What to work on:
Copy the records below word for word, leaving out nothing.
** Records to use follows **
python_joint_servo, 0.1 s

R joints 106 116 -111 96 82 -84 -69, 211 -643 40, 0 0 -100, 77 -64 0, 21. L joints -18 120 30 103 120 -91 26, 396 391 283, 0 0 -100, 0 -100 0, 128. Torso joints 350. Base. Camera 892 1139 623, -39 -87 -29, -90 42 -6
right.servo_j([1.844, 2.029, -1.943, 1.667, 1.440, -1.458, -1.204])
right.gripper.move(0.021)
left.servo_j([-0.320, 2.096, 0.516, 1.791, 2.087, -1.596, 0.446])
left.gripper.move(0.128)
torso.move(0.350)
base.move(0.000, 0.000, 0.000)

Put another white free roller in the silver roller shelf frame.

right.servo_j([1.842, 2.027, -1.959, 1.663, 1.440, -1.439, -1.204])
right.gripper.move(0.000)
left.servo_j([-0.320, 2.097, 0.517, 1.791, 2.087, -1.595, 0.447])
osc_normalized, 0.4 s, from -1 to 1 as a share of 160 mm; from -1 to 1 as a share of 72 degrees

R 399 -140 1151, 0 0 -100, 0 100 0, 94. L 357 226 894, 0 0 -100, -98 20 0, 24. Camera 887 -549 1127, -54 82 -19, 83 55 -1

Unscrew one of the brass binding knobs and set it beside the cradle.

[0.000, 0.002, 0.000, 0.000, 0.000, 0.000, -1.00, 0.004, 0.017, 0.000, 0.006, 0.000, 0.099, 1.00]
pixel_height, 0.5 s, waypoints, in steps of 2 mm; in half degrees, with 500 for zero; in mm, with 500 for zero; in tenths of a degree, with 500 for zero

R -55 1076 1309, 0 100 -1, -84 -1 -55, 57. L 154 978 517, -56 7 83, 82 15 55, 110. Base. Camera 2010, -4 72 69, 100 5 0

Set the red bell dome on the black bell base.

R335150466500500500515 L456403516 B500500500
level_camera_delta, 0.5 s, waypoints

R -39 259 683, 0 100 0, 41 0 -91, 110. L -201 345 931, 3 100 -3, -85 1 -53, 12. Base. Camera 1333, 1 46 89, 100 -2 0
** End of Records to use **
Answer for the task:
python_joint_servo, 0.1 s

R joints 106 116 -111 96 82 -84 -69, 211 -643 40, 0 0 -100, 77 -64 0, 21. L joints -18 120 30 103 120 -91 26, 396 391 283, 0 0 -100, 0 -100 0, 128. Torso joints 350. Base. Camera 892 1139 623, -39 -87 -29, -90 42 -6
right.servo_j([1.844, 2.029, -1.943, 1.667, 1.440, -1.458, -1.204])
right.gripper.move(0.021)
left.servo_j([-0.320, 2.096, 0.516, 1.791, 2.087, -1.596, 0.446])
left.gripper.move(0.128)
torso.move(0.350)
base.move(0.000, 0.000, 0.000)

Put another white free roller in the silver roller shelf frame.

right.servo_j([1.842, 2.027, -1.959, 1.663, 1.440, -1.439, -1.204])
right.gripper.move(0.000)
left.servo_j([-0.320, 2.097, 0.517, 1.791, 2.087, -1.595, 0.447])
osc_normalized, 0.4 s, from -1 to 1 as a share of 160 mm; from -1 to 1 as a share of 72 degrees

R 399 -140 1151, 0 0 -100, 0 100 0, 94. L 357 226 894, 0 0 -100, -98 20 0, 24. Camera 887 -549 1127, -54 82 -19, 83 55 -1

Unscrew one of the brass binding knobs and set it beside the cradle.

[0.000, 0.002, 0.000, 0.000, 0.000, 0.000, -1.00, 0.004, 0.017, 0.000, 0.006, 0.000, 0.099, 1.00]
pixel_height, 0.5 s, waypoints, in steps of 2 mm; in half degrees, with 500 for zero; in mm, with 500 for zero; in tenths of a degree, with 500 for zero

R -55 1076 1309, 0 100 -1, -84 -1 -55, 57. L 154 978 517, -56 7 83, 82 15 55, 110. Base. Camera 2010, -4 72 69, 100 5 0

Set the red bell dome on the black bell base.

R335150466500500500515 L456403516 B500500500
level_camera_delta, 0.5 s, waypoints

R -39 259 683, 0 100 0, 41 0 -91, 110. L -201 345 931, 3 100 -3, -85 1 -53, 12. Base. Camera 1333, 1 46 89, 100 -2 0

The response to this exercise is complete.